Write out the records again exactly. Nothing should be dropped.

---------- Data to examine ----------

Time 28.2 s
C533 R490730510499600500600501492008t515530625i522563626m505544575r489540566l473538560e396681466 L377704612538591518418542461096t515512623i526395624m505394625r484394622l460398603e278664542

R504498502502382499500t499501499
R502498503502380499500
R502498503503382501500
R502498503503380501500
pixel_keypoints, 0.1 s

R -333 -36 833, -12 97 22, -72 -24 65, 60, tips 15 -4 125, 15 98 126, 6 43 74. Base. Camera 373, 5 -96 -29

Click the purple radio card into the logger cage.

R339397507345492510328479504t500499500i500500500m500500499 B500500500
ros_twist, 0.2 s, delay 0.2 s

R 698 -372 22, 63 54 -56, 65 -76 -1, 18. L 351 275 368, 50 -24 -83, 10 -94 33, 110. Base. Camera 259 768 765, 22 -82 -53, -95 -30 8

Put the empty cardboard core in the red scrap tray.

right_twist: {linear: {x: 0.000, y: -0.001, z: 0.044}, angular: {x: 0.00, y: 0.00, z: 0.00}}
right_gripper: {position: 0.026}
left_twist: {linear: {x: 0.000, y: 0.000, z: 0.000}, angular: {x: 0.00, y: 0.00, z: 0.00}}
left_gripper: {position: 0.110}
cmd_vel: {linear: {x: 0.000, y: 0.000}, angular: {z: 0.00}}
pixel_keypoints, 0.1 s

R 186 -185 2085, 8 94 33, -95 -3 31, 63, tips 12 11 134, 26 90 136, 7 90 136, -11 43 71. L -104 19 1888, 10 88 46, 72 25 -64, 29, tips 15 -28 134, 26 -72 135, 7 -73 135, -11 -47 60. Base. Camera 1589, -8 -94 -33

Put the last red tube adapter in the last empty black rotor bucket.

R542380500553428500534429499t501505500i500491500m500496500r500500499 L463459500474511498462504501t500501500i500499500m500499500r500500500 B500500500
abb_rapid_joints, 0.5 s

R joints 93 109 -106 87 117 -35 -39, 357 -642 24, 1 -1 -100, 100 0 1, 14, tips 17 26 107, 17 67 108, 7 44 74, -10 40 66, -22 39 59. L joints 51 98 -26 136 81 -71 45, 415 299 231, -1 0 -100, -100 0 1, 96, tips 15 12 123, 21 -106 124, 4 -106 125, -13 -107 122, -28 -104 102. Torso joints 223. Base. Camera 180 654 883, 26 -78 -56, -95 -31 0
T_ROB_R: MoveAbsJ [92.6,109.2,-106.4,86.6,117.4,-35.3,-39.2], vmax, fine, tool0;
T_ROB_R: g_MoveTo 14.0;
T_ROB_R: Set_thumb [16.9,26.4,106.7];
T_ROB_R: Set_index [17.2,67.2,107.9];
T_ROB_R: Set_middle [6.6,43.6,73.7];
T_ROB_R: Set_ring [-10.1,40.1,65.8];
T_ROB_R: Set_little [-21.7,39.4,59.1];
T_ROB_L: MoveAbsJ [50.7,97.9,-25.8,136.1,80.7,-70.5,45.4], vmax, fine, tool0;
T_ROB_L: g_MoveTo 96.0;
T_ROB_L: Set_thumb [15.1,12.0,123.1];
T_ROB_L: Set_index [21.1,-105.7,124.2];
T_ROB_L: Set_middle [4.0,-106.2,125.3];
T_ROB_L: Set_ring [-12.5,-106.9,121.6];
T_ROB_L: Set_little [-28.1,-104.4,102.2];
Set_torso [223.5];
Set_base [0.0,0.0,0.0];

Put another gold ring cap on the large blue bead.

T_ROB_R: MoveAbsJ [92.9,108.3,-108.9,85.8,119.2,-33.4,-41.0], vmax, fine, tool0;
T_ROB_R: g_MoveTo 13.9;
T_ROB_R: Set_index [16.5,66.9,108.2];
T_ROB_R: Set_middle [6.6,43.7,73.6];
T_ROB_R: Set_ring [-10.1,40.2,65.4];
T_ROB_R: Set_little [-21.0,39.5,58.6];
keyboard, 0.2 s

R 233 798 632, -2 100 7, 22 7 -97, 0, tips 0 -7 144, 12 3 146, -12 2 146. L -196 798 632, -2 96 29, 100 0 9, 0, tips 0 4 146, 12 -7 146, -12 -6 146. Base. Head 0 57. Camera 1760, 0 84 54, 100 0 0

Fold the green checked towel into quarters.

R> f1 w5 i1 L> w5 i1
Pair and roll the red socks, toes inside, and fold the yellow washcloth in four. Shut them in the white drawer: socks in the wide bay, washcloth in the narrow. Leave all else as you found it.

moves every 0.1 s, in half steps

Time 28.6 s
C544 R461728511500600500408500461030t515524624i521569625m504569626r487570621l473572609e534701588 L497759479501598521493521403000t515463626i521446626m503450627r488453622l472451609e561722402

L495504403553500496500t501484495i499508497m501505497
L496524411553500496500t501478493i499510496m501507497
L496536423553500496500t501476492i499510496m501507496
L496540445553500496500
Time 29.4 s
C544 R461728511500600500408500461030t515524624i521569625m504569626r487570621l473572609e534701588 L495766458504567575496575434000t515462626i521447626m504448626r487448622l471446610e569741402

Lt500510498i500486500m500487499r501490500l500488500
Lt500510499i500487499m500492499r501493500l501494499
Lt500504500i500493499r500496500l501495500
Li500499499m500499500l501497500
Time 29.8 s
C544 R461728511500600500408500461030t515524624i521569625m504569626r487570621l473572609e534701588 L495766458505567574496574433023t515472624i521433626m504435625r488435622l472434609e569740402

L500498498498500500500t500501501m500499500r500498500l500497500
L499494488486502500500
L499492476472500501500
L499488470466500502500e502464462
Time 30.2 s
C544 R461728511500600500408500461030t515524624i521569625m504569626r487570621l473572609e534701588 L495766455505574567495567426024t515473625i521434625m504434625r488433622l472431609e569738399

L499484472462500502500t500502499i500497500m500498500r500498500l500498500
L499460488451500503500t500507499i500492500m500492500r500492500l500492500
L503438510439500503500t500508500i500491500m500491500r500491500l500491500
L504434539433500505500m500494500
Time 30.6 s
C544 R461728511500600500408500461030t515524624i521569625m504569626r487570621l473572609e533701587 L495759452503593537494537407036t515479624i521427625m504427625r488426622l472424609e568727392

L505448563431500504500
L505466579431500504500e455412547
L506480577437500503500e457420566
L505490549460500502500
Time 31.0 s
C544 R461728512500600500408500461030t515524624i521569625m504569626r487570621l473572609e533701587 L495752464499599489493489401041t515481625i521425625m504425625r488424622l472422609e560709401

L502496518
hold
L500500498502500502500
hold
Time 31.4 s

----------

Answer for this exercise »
Time 28.2 s
C533 R490730510499600500600501492008t515530625i522563626m505544575r489540566l473538560e396681466 L377704612538591518418542461096t515512623i526395624m505394625r484394622l460398603e278664542

R504498502502382499500t499501499
R502498503502380499500
R502498503503382501500
R502498503503380501500
pixel_keypoints, 0.1 s

R -333 -36 833, -12 97 22, -72 -24 65, 60, tips 15 -4 125, 15 98 126, 6 43 74. Base. Camera 373, 5 -96 -29

Click the purple radio card into the logger cage.

R339397507345492510328479504t500499500i500500500m500500499 B500500500
ros_twist, 0.2 s, delay 0.2 s

R 698 -372 22, 63 54 -56, 65 -76 -1, 18. L 351 275 368, 50 -24 -83, 10 -94 33, 110. Base. Camera 259 768 765, 22 -82 -53, -95 -30 8

Put the empty cardboard core in the red scrap tray.

right_twist: {linear: {x: 0.000, y: -0.001, z: 0.044}, angular: {x: 0.00, y: 0.00, z: 0.00}}
right_gripper: {position: 0.026}
left_twist: {linear: {x: 0.000, y: 0.000, z: 0.000}, angular: {x: 0.00, y: 0.00, z: 0.00}}
left_gripper: {position: 0.110}
cmd_vel: {linear: {x: 0.000, y: 0.000}, angular: {z: 0.00}}
pixel_keypoints, 0.1 s

R 186 -185 2085, 8 94 33, -95 -3 31, 63, tips 12 11 134, 26 90 136, 7 90 136, -11 43 71. L -104 19 1888, 10 88 46, 72 25 -64, 29, tips 15 -28 134, 26 -72 135, 7 -73 135, -11 -47 60. Base. Camera 1589, -8 -94 -33

Put the last red tube adapter in the last empty black rotor bucket.

R542380500553428500534429499t501505500i500491500m500496500r500500499 L463459500474511498462504501t500501500i500499500m500499500r500500500 B500500500
abb_rapid_joints, 0.5 s

R joints 93 109 -106 87 117 -35 -39, 357 -642 24, 1 -1 -100, 100 0 1, 14, tips 17 26 107, 17 67 108, 7 44 74, -10 40 66, -22 39 59. L joints 51 98 -26 136 81 -71 45, 415 299 231, -1 0 -100, -100 0 1, 96, tips 15 12 123, 21 -106 124, 4 -106 125, -13 -107 122, -28 -104 102. Torso joints 223. Base. Camera 180 654 883, 26 -78 -56, -95 -31 0
T_ROB_R: MoveAbsJ [92.6,109.2,-106.4,86.6,117.4,-35.3,-39.2], vmax, fine, tool0;
T_ROB_R: g_MoveTo 14.0;
T_ROB_R: Set_thumb [16.9,26.4,106.7];
T_ROB_R: Set_index [17.2,67.2,107.9];
T_ROB_R: Set_middle [6.6,43.6,73.7];
T_ROB_R: Set_ring [-10.1,40.1,65.8];
T_ROB_R: Set_little [-21.7,39.4,59.1];
T_ROB_L: MoveAbsJ [50.7,97.9,-25.8,136.1,80.7,-70.5,45.4], vmax, fine, tool0;
T_ROB_L: g_MoveTo 96.0;
T_ROB_L: Set_thumb [15.1,12.0,123.1];
T_ROB_L: Set_index [21.1,-105.7,124.2];
T_ROB_L: Set_middle [4.0,-106.2,125.3];
T_ROB_L: Set_ring [-12.5,-106.9,121.6];
T_ROB_L: Set_little [-28.1,-104.4,102.2];
Set_torso [223.5];
Set_base [0.0,0.0,0.0];

Put another gold ring cap on the large blue bead.

T_ROB_R: MoveAbsJ [92.9,108.3,-108.9,85.8,119.2,-33.4,-41.0], vmax, fine, tool0;
T_ROB_R: g_MoveTo 13.9;
T_ROB_R: Set_index [16.5,66.9,108.2];
T_ROB_R: Set_middle [6.6,43.7,73.6];
T_ROB_R: Set_ring [-10.1,40.2,65.4];
T_ROB_R: Set_little [-21.0,39.5,58.6];
keyboard, 0.2 s

R 233 798 632, -2 100 7, 22 7 -97, 0, tips 0 -7 144, 12 3 146, -12 2 146. L -196 798 632, -2 96 29, 100 0 9, 0, tips 0 4 146, 12 -7 146, -12 -6 146. Base. Head 0 57. Camera 1760, 0 84 54, 100 0 0

Fold the green checked towel into quarters.

R> f1 w5 i1 L> w5 i1
Pair and roll the red socks, toes inside, and fold the yellow washcloth in four. Shut them in the white drawer: socks in the wide bay, washcloth in the narrow. Leave all else as you found it.

moves every 0.1 s, in half steps

Time 28.6 s
C544 R461728511500600500408500461030t515524624i521569625m504569626r487570621l473572609e534701588 L497759479501598521493521403000t515463626i521446626m503450627r488453622l472451609e561722402

L495504403553500496500t501484495i499508497m501505497
L496524411553500496500t501478493i499510496m501507497
L496536423553500496500t501476492i499510496m501507496
L496540445553500496500
Time 29.4 s
C544 R461728511500600500408500461030t515524624i521569625m504569626r487570621l473572609e534701588 L495766458504567575496575434000t515462626i521447626m504448626r487448622l471446610e569741402

Lt500510498i500486500m500487499r501490500l500488500
Lt500510499i500487499m500492499r501493500l501494499
Lt500504500i500493499r500496500l501495500
Li500499499m500499500l501497500
Time 29.8 s
C544 R461728511500600500408500461030t515524624i521569625m504569626r487570621l473572609e534701588 L495766458505567574496574433023t515472624i521433626m504435625r488435622l472434609e569740402

L500498498498500500500t500501501m500499500r500498500l500497500
L499494488486502500500
L499492476472500501500
L499488470466500502500e502464462
Time 30.2 s
C544 R461728511500600500408500461030t515524624i521569625m504569626r487570621l473572609e534701588 L495766455505574567495567426024t515473625i521434625m504434625r488433622l472431609e569738399

L499484472462500502500t500502499i500497500m500498500r500498500l500498500
L499460488451500503500t500507499i500492500m500492500r500492500l500492500
L503438510439500503500t500508500i500491500m500491500r500491500l500491500
L504434539433500505500m500494500
Time 30.6 s
C544 R461728511500600500408500461030t515524624i521569625m504569626r487570621l473572609e533701587 L495759452503593537494537407036t515479624i521427625m504427625r488426622l472424609e568727392

L505448563431500504500
L505466579431500504500e455412547
L506480577437500503500e457420566
L505490549460500502500
Time 31.0 s
C544 R461728512500600500408500461030t515524624i521569625m504569626r487570621l473572609e533701587 L495752464499599489493489401041t515481625i521425625m504425625r488424622l472422609e560709401

L502496518
hold
L500500498502500502500
hold
Time 31.4 s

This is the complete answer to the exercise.